One of the primary roles of IL-6 in vivo is as the major cytokine that initiates the hepatic acute phase response.36
In addition, IL-6 is well established as a late stage differentiation factor for B cell to plasma cell transition,37
enhancing immunoglobulin production and augmenting secondary antibody responses to antigens in vivo.38
In PSC, a significant increase in the number of B lymphocytes which correlates with histological stage and serum levels of immunoglobulin and bilirubin has been reported.39
Our data suggest that anti-BEC autoantibodies transform BECs into an inflammatory phenotype. It is important to mention that recombinant IL-6 alone did not induce expression of CD44, a finding also shown by others,40
indicating that it is the anti-BEC antibodies that are responsible for induction of CD44 expression.
Taken together, the in vitro data suggest that a proinflammatory loop exists between the binding of autoantibodies to BECs and possible recruitment of mononuclear leucocytes via CD44 as well as sustained production of autoantibodies by B cells via IL-6. This may represent a coordinated inflammatory response that implicates both the cellular and humoral arm of the immune response in the pathogenesis of PSC. As a significantly high proportion of PSC patients have anti-BECs antibodies compared with PBC and AIH patients, it is tempting to speculate that probably antibodies play a more significant role in the pathogenesis of PSC.
The anti-BEC antibodies from PSC patients detected a specific band of 40 kDa not detected in the other patient groups. Similarly, 31 and 33 kDa bands were detected using sera from PBC patients not detected in the other patient groups. Several reasons may account for the increased intensity of bands obtained in western blots using PBC sera: (a) abundance of protein(s) expressed on a cell surface; (b) titre of antibodies; (c) affinity of antibodies (low titre antibodies may have high affinity); and (d) nature of the antigen(s) detected (if expression of certain antigens is dependent on structural/chemical conformation, the use of SDS may affect binding). However, further work is needed to identify the proteins (using the technology of proteomics) detected by anti-BEC antibodies in the sera of PSC and PBC patients. Such studies are currently being performed at our centre. Results from such studies will add to the knowledge of possible therapeutic interventions that may be used in the treatment of these patients.

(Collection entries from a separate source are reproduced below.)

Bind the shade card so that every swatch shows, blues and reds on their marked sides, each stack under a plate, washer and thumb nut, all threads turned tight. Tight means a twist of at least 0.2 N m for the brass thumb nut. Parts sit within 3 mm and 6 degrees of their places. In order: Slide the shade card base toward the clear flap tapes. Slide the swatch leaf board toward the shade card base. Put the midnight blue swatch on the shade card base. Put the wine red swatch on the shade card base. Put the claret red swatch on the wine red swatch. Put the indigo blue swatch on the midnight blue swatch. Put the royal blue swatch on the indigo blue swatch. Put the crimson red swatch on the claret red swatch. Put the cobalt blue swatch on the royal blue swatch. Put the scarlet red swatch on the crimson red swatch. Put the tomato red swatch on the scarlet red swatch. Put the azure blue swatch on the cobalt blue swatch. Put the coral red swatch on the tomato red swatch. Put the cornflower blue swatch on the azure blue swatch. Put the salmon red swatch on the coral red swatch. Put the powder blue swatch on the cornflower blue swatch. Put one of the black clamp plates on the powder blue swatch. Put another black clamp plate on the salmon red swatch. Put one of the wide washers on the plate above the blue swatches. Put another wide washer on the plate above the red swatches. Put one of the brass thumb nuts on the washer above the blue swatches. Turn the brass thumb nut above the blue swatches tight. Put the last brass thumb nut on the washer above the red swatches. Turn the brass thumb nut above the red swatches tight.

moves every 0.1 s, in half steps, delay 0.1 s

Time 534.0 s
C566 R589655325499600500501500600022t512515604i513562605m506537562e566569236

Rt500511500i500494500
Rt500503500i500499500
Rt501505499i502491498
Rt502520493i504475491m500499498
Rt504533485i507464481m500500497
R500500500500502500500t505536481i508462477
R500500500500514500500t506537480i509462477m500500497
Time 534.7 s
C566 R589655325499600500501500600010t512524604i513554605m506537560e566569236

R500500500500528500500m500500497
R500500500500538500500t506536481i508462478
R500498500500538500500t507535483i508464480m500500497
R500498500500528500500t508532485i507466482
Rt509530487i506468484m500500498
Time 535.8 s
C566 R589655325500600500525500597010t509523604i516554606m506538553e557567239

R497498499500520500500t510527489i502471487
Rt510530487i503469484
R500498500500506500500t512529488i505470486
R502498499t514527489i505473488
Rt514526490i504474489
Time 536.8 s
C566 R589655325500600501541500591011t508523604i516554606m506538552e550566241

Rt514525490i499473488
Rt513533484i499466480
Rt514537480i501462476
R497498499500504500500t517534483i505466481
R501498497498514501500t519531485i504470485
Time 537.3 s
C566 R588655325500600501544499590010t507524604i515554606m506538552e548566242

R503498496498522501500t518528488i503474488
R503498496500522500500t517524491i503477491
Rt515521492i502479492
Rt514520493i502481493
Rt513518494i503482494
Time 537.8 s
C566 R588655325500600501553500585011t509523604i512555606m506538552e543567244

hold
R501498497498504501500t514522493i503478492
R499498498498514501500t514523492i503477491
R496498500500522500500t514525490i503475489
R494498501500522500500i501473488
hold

No correlation between the presence of these antibodies and any clinical parameter was found in PSC patients. However, a significantly high proportion of PBC patients with end stage disease had anti-BEC antibodies. Thus these antibodies may be associated with progression of disease in these patients.
Even though in vivo expression of CD44 and IL-6 has been demonstrated on bile ducts of PSC and PBC patients, the mechanism for this increased expression is not known. In this study, we showed that one mechanism may be due to cross linking/binding of cell surface expressed specific protein/proteins by anti-BEC autoantibodies which may induce an intracellular signal(s) that upregulates expression of several molecules, among them CD44 and IL-6. In the past, the importance and contribution of autoantibodies in inflammatory processes involved in autoimmune liver diseases has been underestimated. However, using the clinically relevant target cells of destruction in PSC and PBC, we have shown that anti-BEC autoantibodies in these patients may have an important role in the pathogenesis of these diseases.